Der Kroesen-Anschlag am 15. September 1981

> Der Wagen rettete den General, RNZ vom 16. September 1981: "Kroesen entkam knapp Mordanschlag", titelt die RNZ auf der Titelseite – und im Lokalen auf Seite 2: "Am Steilhang lauerten die Attentäter". Die Terroristen hatten sich in einem Waldstück des Schlosshangs oberhalb des Karlstors positioniert und mit einer Panzerfaust den Mercedes des amerikanischen Generals Frederick J. Kroesen beschossen, der an der Karlstorschleuse an einer Ampel hielt. Der General, seine Frau, der Fahrer und ein Begleiter bleiben unverletzt – auch weil Kroesen wenige Tage zuvor auf einen gepanzerten Dienstwagen umgestiegen war. Das Attentat ereignete sich exakt drei Monate, nachdem die Öffentlichkeit Kenntnis von konkreten Vorbereitungen für einen solchen Anschlag erhalten hatte. Mitte Juni hatte die RNZ gemeldet, dass auf einen in Heidelberg stationierten US-Offizier ein terroristischer Überfall stattfinden soll.

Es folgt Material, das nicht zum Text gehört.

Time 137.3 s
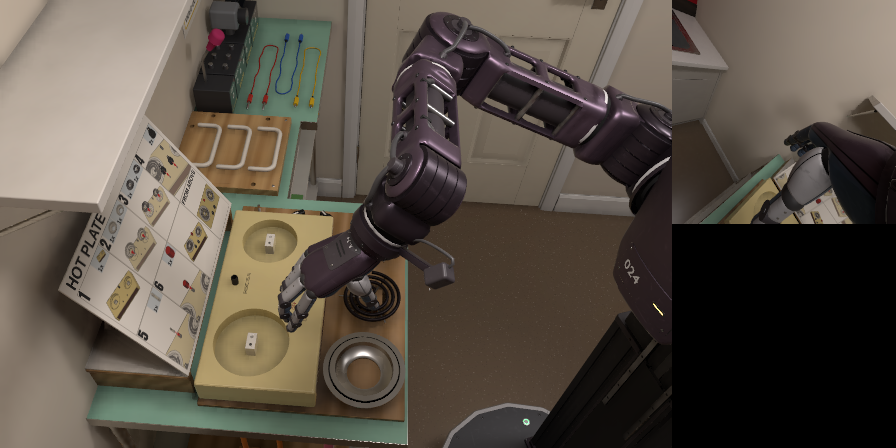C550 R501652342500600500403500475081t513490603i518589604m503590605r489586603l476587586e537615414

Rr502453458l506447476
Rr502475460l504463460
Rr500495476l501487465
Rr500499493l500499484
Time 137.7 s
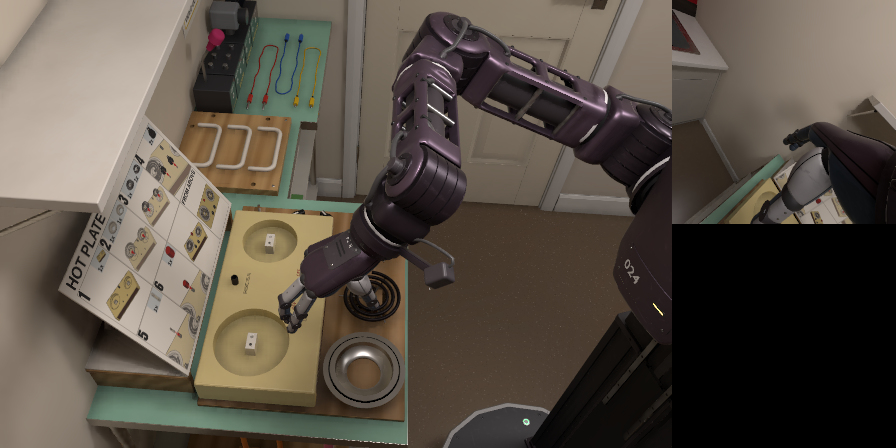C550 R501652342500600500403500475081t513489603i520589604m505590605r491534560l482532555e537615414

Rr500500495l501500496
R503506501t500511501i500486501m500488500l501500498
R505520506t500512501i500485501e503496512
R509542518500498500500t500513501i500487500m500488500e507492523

> Große Solidarität, RNZ vom 17. September 1981: Die RNZ meldet: "RAF bekennt sich zum Kroesen-Attentat". Wieder geht der Bekennerbrief bei der "Frankfurter Rundschau" ein. Auch anderes ist wie schon im Jahr 1972 – etwa die zahllosen Anrufe von Bürgerinnen und Bürgern in der Redaktion, die ihre Bestürzung über das Attentat zum Ausdruck bringen möchten. Zudem berichtet die RNZ vom Besuch des Ministerpräsidenten Lothar Späth im Heidelberger US-Hauptquartier.

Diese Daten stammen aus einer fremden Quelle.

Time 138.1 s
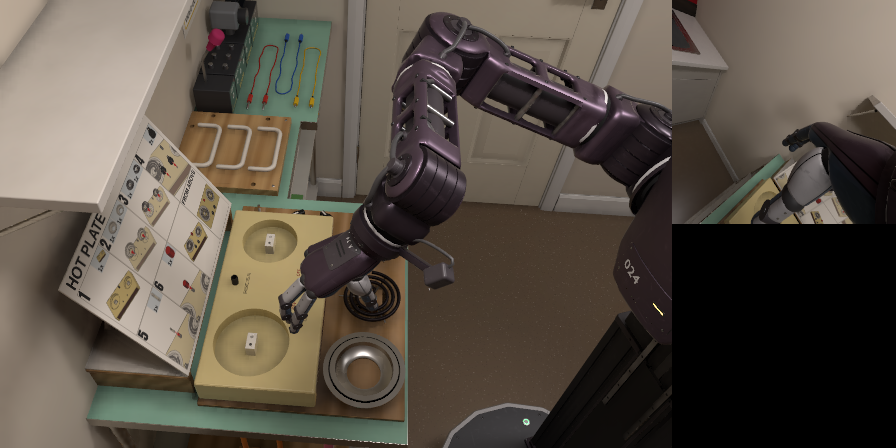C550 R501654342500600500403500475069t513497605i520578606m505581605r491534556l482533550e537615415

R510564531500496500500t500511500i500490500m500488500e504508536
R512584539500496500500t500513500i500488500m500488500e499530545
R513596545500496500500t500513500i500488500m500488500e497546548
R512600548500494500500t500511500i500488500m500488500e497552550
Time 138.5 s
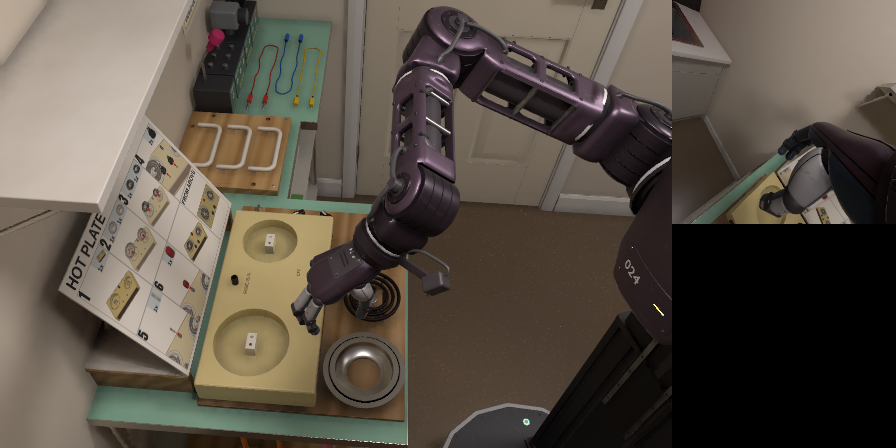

> Ein brisantes Detail, RNZ vom 18. September 1981: Hoher Besuch in Heidelberg: Generalbundesanwalt Kurt Rebmann informiert sich persönlich am Karlstor über den aktuellen Ermittlungsstand. Nur die lokale Presse ist zu dem Termin zugelassen – und erfährt ein brisantes Detail: Am Steilhang oberhalb des Karlstorbahnhofs wurden vier Schlafsäcke gefunden. Die Täter sollen mehrere Tage dort oben auf einen günstigen Moment "gelauert" haben, um ihre Panzergranate abzufeuern. Unterdessen empfangen die Damen des Deutsch-Amerikanischen Frauenclubs die Frau Kroesens und "geben ihrer Freude Ausdruck, dass das Attentat misslungen ist".

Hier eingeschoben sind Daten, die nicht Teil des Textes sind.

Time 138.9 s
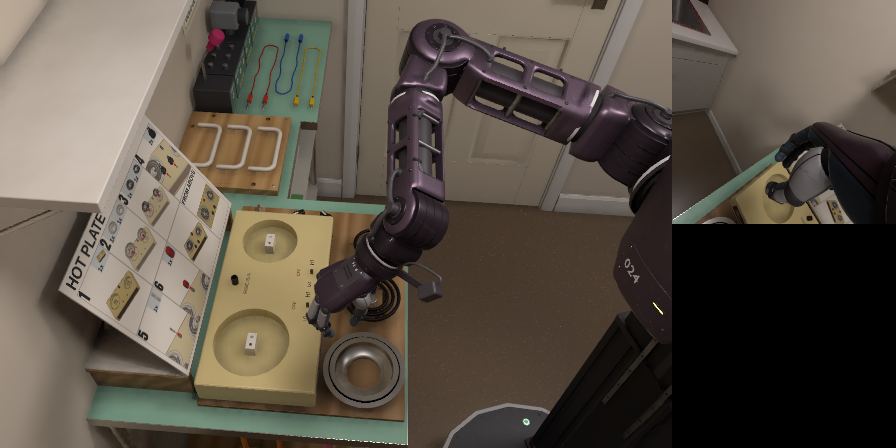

> Wie es weiterging: Die RAF-Terroristen der zweiten Generation, Christian Klar und Brigitte Mohnhaupt, werden im November 1982 festgenommen und 1985 wegen neunfachen Mordes und diverser weiterer Taten – darunter der Anschlag auf Kroesen – verurteilt. 1998 erklärt sich die RAF für aufgelöst. Mohnhaupt wird 2007 aus der Haft entlassen, Klar 2008. Kroesen stirbt am 30. April dieses Jahres in Phillipsburg, New Jersey.